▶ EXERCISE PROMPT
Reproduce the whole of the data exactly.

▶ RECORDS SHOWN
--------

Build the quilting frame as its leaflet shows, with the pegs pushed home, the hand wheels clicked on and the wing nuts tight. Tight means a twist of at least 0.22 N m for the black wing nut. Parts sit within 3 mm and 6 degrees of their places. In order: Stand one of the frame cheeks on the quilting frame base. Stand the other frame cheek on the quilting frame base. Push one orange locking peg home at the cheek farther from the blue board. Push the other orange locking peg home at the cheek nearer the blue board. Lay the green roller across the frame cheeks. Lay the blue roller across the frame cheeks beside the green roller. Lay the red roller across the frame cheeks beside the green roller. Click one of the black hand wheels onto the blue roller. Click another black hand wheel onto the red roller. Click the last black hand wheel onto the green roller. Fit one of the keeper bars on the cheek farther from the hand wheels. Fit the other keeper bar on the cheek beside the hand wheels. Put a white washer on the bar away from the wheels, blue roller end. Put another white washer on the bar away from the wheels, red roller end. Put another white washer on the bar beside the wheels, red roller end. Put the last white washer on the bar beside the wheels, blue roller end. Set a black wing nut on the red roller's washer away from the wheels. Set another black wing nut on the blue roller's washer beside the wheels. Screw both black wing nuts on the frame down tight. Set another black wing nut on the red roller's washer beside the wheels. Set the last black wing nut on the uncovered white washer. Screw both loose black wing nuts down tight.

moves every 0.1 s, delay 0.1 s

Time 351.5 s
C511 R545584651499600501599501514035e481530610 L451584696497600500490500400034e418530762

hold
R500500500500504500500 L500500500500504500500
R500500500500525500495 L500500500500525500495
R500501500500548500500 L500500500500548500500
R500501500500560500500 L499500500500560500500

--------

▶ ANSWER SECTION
Build the quilting frame as its leaflet shows, with the pegs pushed home, the hand wheels clicked on and the wing nuts tight. Tight means a twist of at least 0.22 N m for the black wing nut. Parts sit within 3 mm and 6 degrees of their places. In order: Stand one of the frame cheeks on the quilting frame base. Stand the other frame cheek on the quilting frame base. Push one orange locking peg home at the cheek farther from the blue board. Push the other orange locking peg home at the cheek nearer the blue board. Lay the green roller across the frame cheeks. Lay the blue roller across the frame cheeks beside the green roller. Lay the red roller across the frame cheeks beside the green roller. Click one of the black hand wheels onto the blue roller. Click another black hand wheel onto the red roller. Click the last black hand wheel onto the green roller. Fit one of the keeper bars on the cheek farther from the hand wheels. Fit the other keeper bar on the cheek beside the hand wheels. Put a white washer on the bar away from the wheels, blue roller end. Put another white washer on the bar away from the wheels, red roller end. Put another white washer on the bar beside the wheels, red roller end. Put the last white washer on the bar beside the wheels, blue roller end. Set a black wing nut on the red roller's washer away from the wheels. Set another black wing nut on the blue roller's washer beside the wheels. Screw both black wing nuts on the frame down tight. Set another black wing nut on the red roller's washer beside the wheels. Set the last black wing nut on the uncovered white washer. Screw both loose black wing nuts down tight.

moves every 0.1 s, delay 0.1 s

Time 351.5 s
C511 R545584651499600501599501514035e481530610 L451584696497600500490500400034e418530762

hold
R500500500500504500500 L500500500500504500500
R500500500500525500495 L500500500500525500495
R500501500500548500500 L500500500500548500500
R500501500500560500500 L499500500500560500500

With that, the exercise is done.